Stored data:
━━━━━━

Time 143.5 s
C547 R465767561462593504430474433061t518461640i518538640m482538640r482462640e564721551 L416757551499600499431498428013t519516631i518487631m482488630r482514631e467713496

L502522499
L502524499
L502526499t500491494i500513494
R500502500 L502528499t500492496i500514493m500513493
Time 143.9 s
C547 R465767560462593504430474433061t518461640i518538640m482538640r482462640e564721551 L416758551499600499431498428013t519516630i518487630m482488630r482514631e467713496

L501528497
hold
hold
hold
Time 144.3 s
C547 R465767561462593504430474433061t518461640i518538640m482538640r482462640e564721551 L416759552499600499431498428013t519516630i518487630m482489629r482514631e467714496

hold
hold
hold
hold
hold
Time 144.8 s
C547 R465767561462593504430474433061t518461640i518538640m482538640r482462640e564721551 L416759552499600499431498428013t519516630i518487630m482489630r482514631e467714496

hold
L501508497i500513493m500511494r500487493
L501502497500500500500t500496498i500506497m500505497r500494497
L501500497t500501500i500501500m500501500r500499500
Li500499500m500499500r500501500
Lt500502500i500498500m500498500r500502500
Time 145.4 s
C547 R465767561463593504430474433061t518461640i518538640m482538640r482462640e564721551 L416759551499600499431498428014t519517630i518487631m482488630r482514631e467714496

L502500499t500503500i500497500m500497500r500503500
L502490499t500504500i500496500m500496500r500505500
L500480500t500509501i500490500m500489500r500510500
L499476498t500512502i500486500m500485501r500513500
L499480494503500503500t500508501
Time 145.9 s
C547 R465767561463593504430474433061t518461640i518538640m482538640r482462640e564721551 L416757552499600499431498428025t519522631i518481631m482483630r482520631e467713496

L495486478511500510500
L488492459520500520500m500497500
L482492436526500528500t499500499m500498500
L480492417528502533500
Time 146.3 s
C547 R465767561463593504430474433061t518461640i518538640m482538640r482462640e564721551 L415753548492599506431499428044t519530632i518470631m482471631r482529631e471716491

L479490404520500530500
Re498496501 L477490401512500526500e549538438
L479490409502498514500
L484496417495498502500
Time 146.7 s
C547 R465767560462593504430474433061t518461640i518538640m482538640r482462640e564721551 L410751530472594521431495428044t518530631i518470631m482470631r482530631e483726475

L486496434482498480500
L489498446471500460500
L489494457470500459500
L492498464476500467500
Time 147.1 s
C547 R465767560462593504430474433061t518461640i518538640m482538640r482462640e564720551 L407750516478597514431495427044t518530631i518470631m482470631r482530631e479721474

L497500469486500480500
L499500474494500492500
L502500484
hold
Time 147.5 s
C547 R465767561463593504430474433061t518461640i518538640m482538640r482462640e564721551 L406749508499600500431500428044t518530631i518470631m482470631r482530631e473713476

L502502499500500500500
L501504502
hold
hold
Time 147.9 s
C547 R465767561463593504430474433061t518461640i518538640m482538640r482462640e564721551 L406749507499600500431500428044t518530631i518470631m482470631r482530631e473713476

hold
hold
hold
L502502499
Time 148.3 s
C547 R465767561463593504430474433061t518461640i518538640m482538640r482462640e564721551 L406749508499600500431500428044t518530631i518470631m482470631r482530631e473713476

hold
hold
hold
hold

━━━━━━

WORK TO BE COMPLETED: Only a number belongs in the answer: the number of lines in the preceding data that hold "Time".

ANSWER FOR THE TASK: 12